Copyright © 2019 Daniel R. Wynn. This is an open access article distributed under the Creative Commons Attribution License, which permits unrestricted use, distribution, and reproduction in any medium, provided the original work is properly cited.

Abstract

Multiple sclerosis (MS) is a chronic progressive neurodegenerative demyelinating disease affecting the central nervous system. Glatiramer acetate (GA; Copaxone®) was the first disease-modifying treatment (DMT) for MS successfully tested in humans (1977) and was approved by the US Food and Drug Administration in December 1996. Since then, there have been numerous developments in the MS field: advances in neuroimaging allowing more rapid and accurate diagnosis; the availability of a range of DMTs including immunosuppressant monoclonal antibodies and oral agents; a more holistic approach to treatment by multidisciplinary teams; and an improved awareness of the need to consider a patient’s preferences and patient-reported outcomes such as quality of life. The use of GA has endured throughout these advances.

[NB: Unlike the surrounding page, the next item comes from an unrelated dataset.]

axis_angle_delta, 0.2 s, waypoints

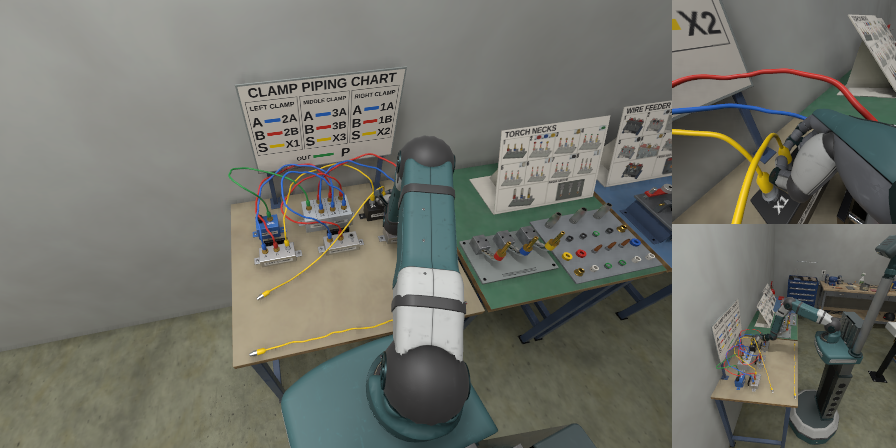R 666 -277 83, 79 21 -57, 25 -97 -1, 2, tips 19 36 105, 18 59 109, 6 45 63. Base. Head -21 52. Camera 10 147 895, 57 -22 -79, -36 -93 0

The purpose of this article is to provide an overview of the important developments in the MS field during the 20 years since GA was approved and to review clinical data for GA in MS, with the aim of understanding the continued and widespread use of GA. Both drug-related (efficacy versus side-effect profile and monitoring requirements) and patient factors (preferences regarding mode of administration and possible pregnancy) will be explored.